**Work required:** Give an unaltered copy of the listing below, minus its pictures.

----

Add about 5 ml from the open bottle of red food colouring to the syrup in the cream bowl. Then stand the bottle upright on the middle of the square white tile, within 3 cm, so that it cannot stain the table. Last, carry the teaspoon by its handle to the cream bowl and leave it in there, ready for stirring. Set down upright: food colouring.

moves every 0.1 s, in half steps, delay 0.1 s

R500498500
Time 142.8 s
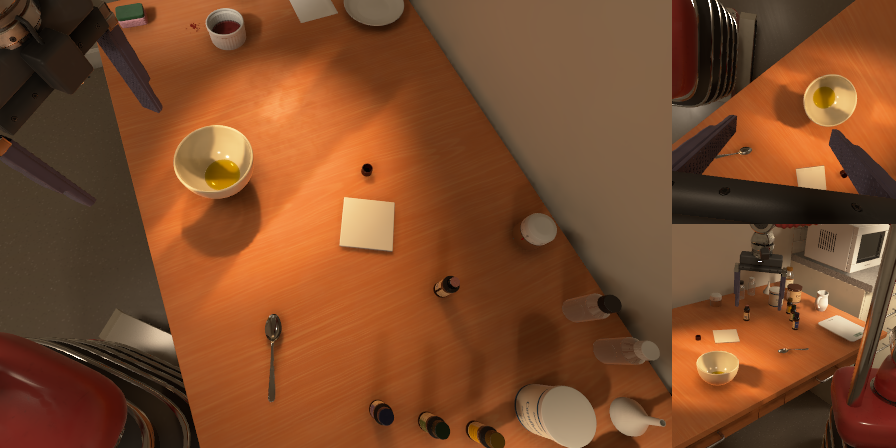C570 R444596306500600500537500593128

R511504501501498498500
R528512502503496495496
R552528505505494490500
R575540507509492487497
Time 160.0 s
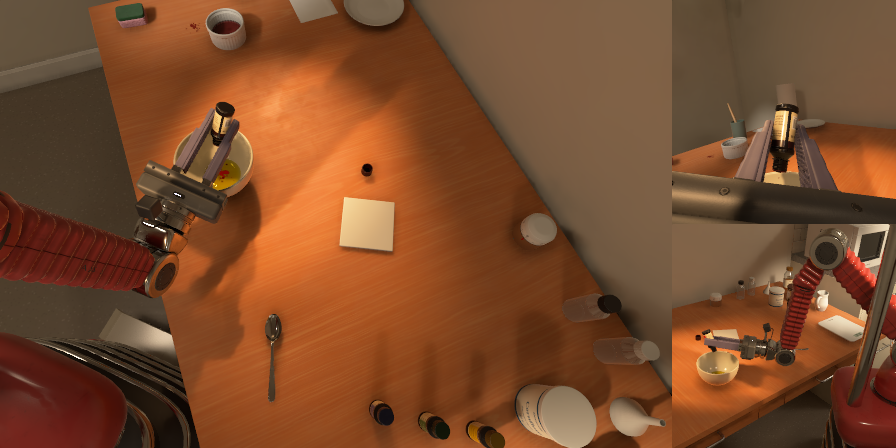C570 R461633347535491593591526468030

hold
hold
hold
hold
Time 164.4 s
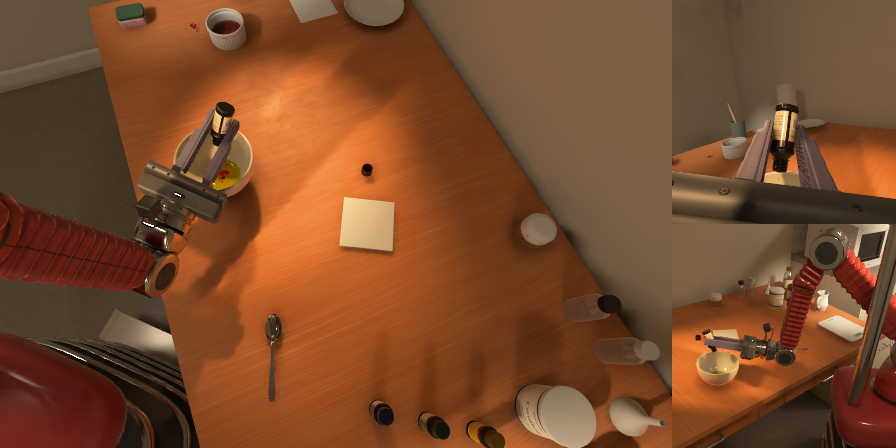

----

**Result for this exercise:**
Add about 5 ml from the open bottle of red food colouring to the syrup in the cream bowl. Then stand the bottle upright on the middle of the square white tile, within 3 cm, so that it cannot stain the table. Last, carry the teaspoon by its handle to the cream bowl and leave it in there, ready for stirring. Set down upright: food colouring.

moves every 0.1 s, in half steps, delay 0.1 s

R500498500
Time 142.8 s
C570 R444596306500600500537500593128

R511504501501498498500
R528512502503496495496
R552528505505494490500
R575540507509492487497
Time 160.0 s
C570 R461633347535491593591526468030

hold
hold
hold
hold
Time 164.4 s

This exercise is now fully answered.